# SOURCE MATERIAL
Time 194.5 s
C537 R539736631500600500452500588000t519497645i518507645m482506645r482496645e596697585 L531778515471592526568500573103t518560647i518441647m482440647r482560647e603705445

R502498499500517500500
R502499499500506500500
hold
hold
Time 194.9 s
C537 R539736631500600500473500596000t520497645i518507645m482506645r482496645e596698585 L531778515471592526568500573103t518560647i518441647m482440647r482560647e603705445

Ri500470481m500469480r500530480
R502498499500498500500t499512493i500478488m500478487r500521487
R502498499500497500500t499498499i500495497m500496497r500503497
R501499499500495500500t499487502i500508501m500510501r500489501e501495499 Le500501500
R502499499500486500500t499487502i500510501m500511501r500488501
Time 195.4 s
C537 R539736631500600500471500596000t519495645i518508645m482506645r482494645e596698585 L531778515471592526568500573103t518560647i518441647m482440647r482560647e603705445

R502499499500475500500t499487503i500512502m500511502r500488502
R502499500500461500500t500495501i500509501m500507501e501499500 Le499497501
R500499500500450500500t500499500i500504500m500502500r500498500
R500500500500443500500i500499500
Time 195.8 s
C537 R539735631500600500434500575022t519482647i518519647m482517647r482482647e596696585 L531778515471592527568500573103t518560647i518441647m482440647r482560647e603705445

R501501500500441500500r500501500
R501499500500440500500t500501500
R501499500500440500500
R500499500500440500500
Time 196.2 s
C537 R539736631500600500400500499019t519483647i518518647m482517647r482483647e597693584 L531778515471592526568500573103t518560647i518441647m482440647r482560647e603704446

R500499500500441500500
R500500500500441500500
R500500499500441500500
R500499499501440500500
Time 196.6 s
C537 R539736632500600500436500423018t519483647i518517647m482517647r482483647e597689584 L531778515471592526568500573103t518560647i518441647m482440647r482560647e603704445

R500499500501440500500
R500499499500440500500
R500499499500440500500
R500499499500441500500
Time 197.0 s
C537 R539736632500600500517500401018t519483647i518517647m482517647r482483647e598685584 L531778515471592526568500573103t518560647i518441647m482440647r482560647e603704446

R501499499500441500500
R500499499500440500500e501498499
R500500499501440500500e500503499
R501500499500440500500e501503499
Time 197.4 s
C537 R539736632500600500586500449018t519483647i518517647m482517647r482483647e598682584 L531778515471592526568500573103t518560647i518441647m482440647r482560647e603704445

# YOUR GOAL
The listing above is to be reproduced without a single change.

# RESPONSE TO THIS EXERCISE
Time 194.5 s
C537 R539736631500600500452500588000t519497645i518507645m482506645r482496645e596697585 L531778515471592526568500573103t518560647i518441647m482440647r482560647e603705445

R502498499500517500500
R502499499500506500500
hold
hold
Time 194.9 s
C537 R539736631500600500473500596000t520497645i518507645m482506645r482496645e596698585 L531778515471592526568500573103t518560647i518441647m482440647r482560647e603705445

Ri500470481m500469480r500530480
R502498499500498500500t499512493i500478488m500478487r500521487
R502498499500497500500t499498499i500495497m500496497r500503497
R501499499500495500500t499487502i500508501m500510501r500489501e501495499 Le500501500
R502499499500486500500t499487502i500510501m500511501r500488501
Time 195.4 s
C537 R539736631500600500471500596000t519495645i518508645m482506645r482494645e596698585 L531778515471592526568500573103t518560647i518441647m482440647r482560647e603705445

R502499499500475500500t499487503i500512502m500511502r500488502
R502499500500461500500t500495501i500509501m500507501e501499500 Le499497501
R500499500500450500500t500499500i500504500m500502500r500498500
R500500500500443500500i500499500
Time 195.8 s
C537 R539735631500600500434500575022t519482647i518519647m482517647r482482647e596696585 L531778515471592527568500573103t518560647i518441647m482440647r482560647e603705445

R501501500500441500500r500501500
R501499500500440500500t500501500
R501499500500440500500
R500499500500440500500
Time 196.2 s
C537 R539736631500600500400500499019t519483647i518518647m482517647r482483647e597693584 L531778515471592526568500573103t518560647i518441647m482440647r482560647e603704446

R500499500500441500500
R500500500500441500500
R500500499500441500500
R500499499501440500500
Time 196.6 s
C537 R539736632500600500436500423018t519483647i518517647m482517647r482483647e597689584 L531778515471592526568500573103t518560647i518441647m482440647r482560647e603704445

R500499500501440500500
R500499499500440500500
R500499499500440500500
R500499499500441500500
Time 197.0 s
C537 R539736632500600500517500401018t519483647i518517647m482517647r482483647e598685584 L531778515471592526568500573103t518560647i518441647m482440647r482560647e603704446

R501499499500441500500
R500499499500440500500e501498499
R500500499501440500500e500503499
R501500499500440500500e501503499
Time 197.4 s
C537 R539736632500600500586500449018t519483647i518517647m482517647r482483647e598682584 L531778515471592526568500573103t518560647i518441647m482440647r482560647e603704445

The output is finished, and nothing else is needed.